After Japan, Now The UK’s Economy Has Slipped In To Technical Recession


The recession is expected will be short lived with recovery expected in CY24, with inflation likely to moderate


Jahnavi Prabhakar,

Economist,

Bank of Baroda 

Mumbai, February 16, 2024: Softer than expected retail sales print in the US has fuelled bets of dovish outlook by Fed. As per the CME Fed watch tool, odds of rate cut in May’24 jumped up to 40%, for Jun’24 they were around 80%. On the other hand, fall in weekly jobless claims signalled strength in labour market. Investors will await PPI report for more cues. Separately, after Japan, now the UK’s economy has slipped in to technical recession. The economy shrank by 0.3% for Q4CY23 on a quarterly basis compared with contraction of (-) 0.1% in the Q3CY23. This was led by broad based decline across the sectors, services (-0.2%), production (-1%) and construction (-1.3%). Furthermore, weakness in labour market and persistently high inflation added to the contraction. However, analyst expect the recession will be short lived with recovery expected in CY24, with inflation likely to moderate.

  • Global indices closed higher. US indices ended in green as hopes of a possible rate cut by Fed resurfaced after disappointing retail sales data (-0.8% from +0.4% in Dec’23). Nikkei surged by 1.2% and is on course to record an all-time high. Sensex (0.3%) continued to advance supported by gains in oil & gas and power stocks. It is trading higher today, in line with other Asian stocks.
  • Except INR, other major currencies closed higher against the dollar, with EUR and JPY gaining the most. DXY fell by 0.4%, dragged by drop in treasury yields. INR ended flat, despite increase in international oil prices. It is trading a tad higher today, in line with other Asian currencies.

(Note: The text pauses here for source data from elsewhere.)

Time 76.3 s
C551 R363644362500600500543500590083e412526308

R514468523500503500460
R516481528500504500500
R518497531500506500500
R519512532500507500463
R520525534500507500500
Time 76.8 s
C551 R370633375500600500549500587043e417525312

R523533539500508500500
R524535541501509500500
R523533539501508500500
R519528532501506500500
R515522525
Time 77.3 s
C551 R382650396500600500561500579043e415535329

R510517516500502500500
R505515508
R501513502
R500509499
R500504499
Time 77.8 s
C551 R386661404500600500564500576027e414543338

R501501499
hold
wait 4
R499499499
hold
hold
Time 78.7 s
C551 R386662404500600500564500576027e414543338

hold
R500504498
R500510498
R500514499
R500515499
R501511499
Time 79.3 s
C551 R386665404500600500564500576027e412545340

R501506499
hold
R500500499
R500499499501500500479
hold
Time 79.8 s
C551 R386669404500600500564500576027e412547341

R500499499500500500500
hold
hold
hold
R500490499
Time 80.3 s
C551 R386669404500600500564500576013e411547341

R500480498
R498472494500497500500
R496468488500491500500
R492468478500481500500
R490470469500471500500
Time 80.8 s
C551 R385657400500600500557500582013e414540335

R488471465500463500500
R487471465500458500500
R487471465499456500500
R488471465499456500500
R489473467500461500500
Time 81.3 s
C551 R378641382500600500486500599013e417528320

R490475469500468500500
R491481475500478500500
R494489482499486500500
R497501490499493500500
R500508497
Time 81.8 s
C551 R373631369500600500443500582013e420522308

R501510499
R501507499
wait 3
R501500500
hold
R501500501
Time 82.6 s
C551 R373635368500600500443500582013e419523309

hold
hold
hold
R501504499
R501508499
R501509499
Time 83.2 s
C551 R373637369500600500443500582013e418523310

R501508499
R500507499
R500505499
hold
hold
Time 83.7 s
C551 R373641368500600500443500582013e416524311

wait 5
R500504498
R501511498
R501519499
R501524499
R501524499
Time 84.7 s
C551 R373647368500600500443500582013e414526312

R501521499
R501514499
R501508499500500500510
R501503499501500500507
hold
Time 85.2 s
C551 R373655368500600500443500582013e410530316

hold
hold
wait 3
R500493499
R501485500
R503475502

Global 10Y yields ended mixed. 10Y yields in US, Japan and India fell, while

they were up in UK and Germany. With sharper than expected decline in US

retail sales, hopes of rate cut by Fed in Jun’24 have firmed up. India’s 10Y yield

fell by 2bps, even as oil prices rose. Following global cues, it is trading further

lower today at 7.08%.

(The views expressed in this research note are personal views of the author(s) and do not necessarily reflect the views of Bank of Baroda. Nothing contained in this publication shall constitute or be deemed to constitute an offer to sell/ purchase or as an invitation or solicitation to do so for any securities of any entity.)